Kollaborate: Getting best results from AI transcription

Our speech models are currently optimized for specific use-cases and may not fit all of the situations our customers use Kollaborate for. We plan to train the models to fit a wider range of situations over time, using both our own data and data provided by customers.

You will get the best results from audio with the following characteristics:

  • Minimal background noise
  • No music
  • The speaker is using English words in common usage (no complex technical or scientific terms)
  • The speaker's mouth is close to the microphone
  • The speaker is a native English speaker
  • Dialogue is spoken conversationally (not shouted, whispered or overly dramatic)

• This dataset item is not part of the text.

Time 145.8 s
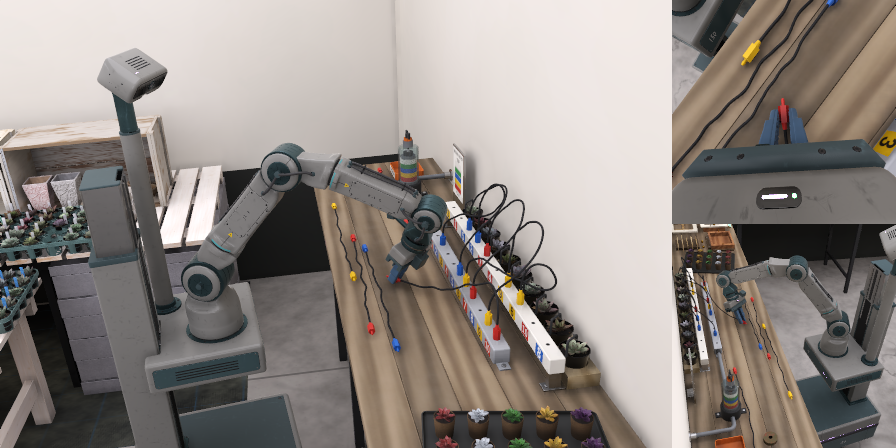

This means that our system currently works best when transcribing content like podcasts and voiceovers.

If your audio doesn't meet all of these characteristics, that doesn't mean it can't be transcribed, it just means that our system may make more mistakes when transcribing.

The best way you can improve the results of the transcription engine is to correct any mistakes and then click the Learn button. You are given the option of submitting the entire file (correct transcriptions are still useful for the model) or just the sentences you corrected. Kollaborate then splits up the file into small audio clips for each sentence, along with the transcript provided, and those clips will then be used within the model to teach Kollaborate what the correct transcription should be for similar audio.

Your privacy is respected during this process. No video is stored, only audio, and each sentence is given a random filename so it would be difficult for anyone to piece back each sentence into its original order. We don't share your original audio data with anyone and once it's inside the model it can't be extracted out again as recognizable audio.